MyTechBits

Why Apple Inc. (NASDAQ: AAPL) shares are plummeting today?

Without giving specific sales numbers, Apple CEO Tim Cook said on the 2016 Q1 2016 earnings call that it was the “best quarter by far for Apple TV sales”.

In response, he said that iPhone units will decline for the quarter, but didn’t feel that iPhone sales would decline over the entire year period.

Apple’s performance was still enough to record quarterly profits of £12.8 billion but revenues are widely expected to fall this quarter.

During its most recent quarter, the company earned $8.9 billion from installed base services.

Speculation that the second quarter of Apple’s financial year will see a decrease in iPhone shipments will now intensify.

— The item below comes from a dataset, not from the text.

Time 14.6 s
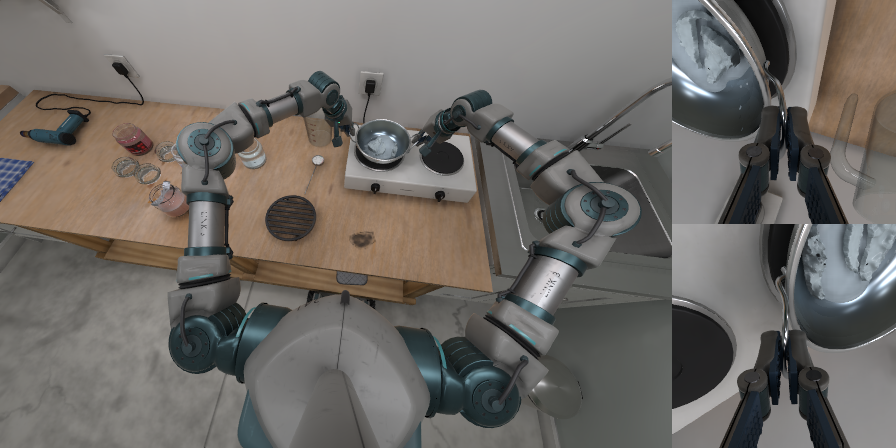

Cook didn’t say whether iPhone sales will drop for the entire year, but he did say he doesn’t think the market is saturated thanks to emerging markets where many citizens have yet to invest in smartphones. The figure is based on the number of iPhone, iPad, Mac, iPod Touch, Mac, Apple TV and Apple Watch engaged with Apple’s service in the past 90 days.

Shares fell to $93.42, knocking off more than $36 billion from Apple’s market value of about $554 billion.

The iPhone maker said that it is anticipating revenue in between $50 billion and $53 billion for the current quarter, marking the first quarterly decline since 2003, and below the consensus forecast of $55.5 billion.

The company is still keeping sales of the Apple Watch under wraps – the only clue in these results was the $4.4bn in sales of “other devices”, up almost two-thirds on the previous year. Although Apple remains immensely profitable, generating a record $18.4 billion in net income.

Leading up to Apple’s earnings announcement, analysts were anticipating Apple’s quarterly revenue to check in at $76.6 billion, with quarterly profits and EPS checking in at $18.2 billion and $3.23, respectively. “We have now completed $153 billion of our $200-billion capital return programme”.

Geoff Blaber, an analyst at CCS Insight, said Apple was “generating industry defying margins” and had cash of nearly $216bn. “There needs to be a great deal more to excite consumers”. Economic weakness emerging in China, one of its largest end markets, was the culprit.